Pharmaceutical Product Development (PPD)

Multiple locations

PPD’s mission is to improve health. It starts as an idea to find a cure. It becomes a life saved. All in-between, it’s you!  We know that meaningful results not only require the right approach, but also the right people.  We invite you to re-imagine health promoting protocols with us, working alongside our talented, bright and energetic teams.   

We are passionate about being data and technically agile and driving enhanced value for our clients and patients. Determined to improve patient health, we help PPD provide industry-leading statistical, programming and clinical pharmacology contributions through global delivery, consistent quality adherence and scientific insight.  

As a Programming Senior Manager, you will be responsible for the bioinformatics programming aspects of clinical trials from design through analysis and reporting.

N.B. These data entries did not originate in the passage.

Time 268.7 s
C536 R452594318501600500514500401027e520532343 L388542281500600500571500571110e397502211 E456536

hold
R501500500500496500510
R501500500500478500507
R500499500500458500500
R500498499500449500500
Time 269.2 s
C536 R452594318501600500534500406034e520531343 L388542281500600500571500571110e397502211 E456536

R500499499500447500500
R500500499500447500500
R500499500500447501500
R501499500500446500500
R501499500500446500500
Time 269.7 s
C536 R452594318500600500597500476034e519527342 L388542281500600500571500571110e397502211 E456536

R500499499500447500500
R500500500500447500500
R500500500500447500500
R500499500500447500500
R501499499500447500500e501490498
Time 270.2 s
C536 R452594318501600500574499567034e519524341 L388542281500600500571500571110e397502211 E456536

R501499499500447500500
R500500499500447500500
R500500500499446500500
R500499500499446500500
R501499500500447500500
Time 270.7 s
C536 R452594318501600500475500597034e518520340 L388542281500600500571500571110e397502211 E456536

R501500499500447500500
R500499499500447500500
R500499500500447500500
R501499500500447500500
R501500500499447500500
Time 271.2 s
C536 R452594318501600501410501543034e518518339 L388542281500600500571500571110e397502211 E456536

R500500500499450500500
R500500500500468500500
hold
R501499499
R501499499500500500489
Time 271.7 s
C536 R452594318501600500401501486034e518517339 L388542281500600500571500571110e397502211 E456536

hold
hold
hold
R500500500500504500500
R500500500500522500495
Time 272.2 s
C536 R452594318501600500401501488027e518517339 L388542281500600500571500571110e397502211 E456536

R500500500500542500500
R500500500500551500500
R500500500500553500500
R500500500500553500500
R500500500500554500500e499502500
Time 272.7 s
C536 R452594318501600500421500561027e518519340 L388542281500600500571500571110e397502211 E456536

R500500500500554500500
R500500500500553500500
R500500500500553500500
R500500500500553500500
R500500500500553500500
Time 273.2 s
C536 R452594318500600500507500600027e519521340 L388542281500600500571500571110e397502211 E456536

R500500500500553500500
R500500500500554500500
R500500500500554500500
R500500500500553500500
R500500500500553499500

At PPD we hire the best, develop ourselves and each other, and recognize the power of being one team. We offer continued career advancement opportunities, award winning training and benefits focused on the health and wellbeing of our employees.    

Summarized Purpose

Responsible for the bioinformatics programming aspects of clinical trials from design through analysis and reporting. Provides project oversight of studies or sponsor programs and leadership for strategic client relationships and/or significant client portfolios. Acts as a key contact for client interactions and bid defenses, or internal contact for larger technical initiatives, and ensures effective delivery across all project requirements including communicating priorities and work direction to complete assigned tasks on time and within budget. Oversees the resourcing of study programs, integrated analyses, or complex technical initiatives, and develops programming strategies and timelines to ensure process and programming efficiencies.

Essential Functions:

Reviews and ensures adherence to departmental working practice documents and SOPs, and contributes to their development.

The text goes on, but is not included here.